Ultimately I ended up telling the model to render the same character, pinching a cantaloupe between his ankles, and then to remove the cantaloupe. It worked, but why do I have to trick Google's SOTA image generator to give me very basic stuff like this?
> I'm sorry, but I cannot fulfill your request as it contains conflicting instructions. You asked me to include the self-carved markings on the character's right wrist and to show him clutching his electromancy focus, but you also explicitly stated, "Do NOT include any props, weapons, or objects in the character's hands - hands should be empty." This contradiction prevents me from generating the image as requested.
My prompts are automated (e.g. I'm not writing them) and definitely have contained conflicting instructions in the past.

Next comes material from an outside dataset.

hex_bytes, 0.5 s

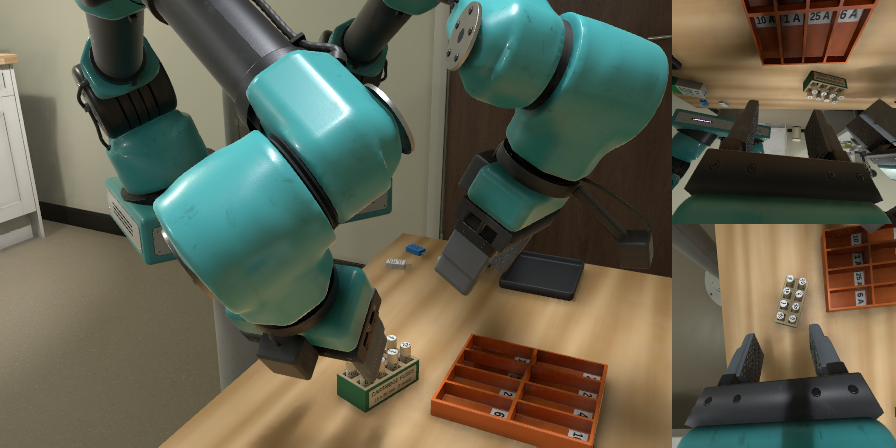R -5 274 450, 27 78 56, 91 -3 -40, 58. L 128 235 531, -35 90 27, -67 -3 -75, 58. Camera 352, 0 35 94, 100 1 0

A quick google search on that error doesn't reveal anything either
we have user-preference rankings that put NB2 on top: https://arena.ai/leaderboard/text-to-image
Afaik the only real competitor is Riverflow V2.
Previous nano banana frequently made speech attribution errors, the new one seems a lot more consistent.
source: https://deepmind.google/models/model-cards/gemini-3-1-flash-...
But the prompt "can you depict a cartoonish orange man with a pooh bear in political cartoon style?” correctly generates Trump.[1] So there’s that.
I would be happy to never see any more AI slop.
Just think we conceptually know what a brushless motor design looks like and it's just pixels. I guess even if it did produce the image we wouldn't know what it means.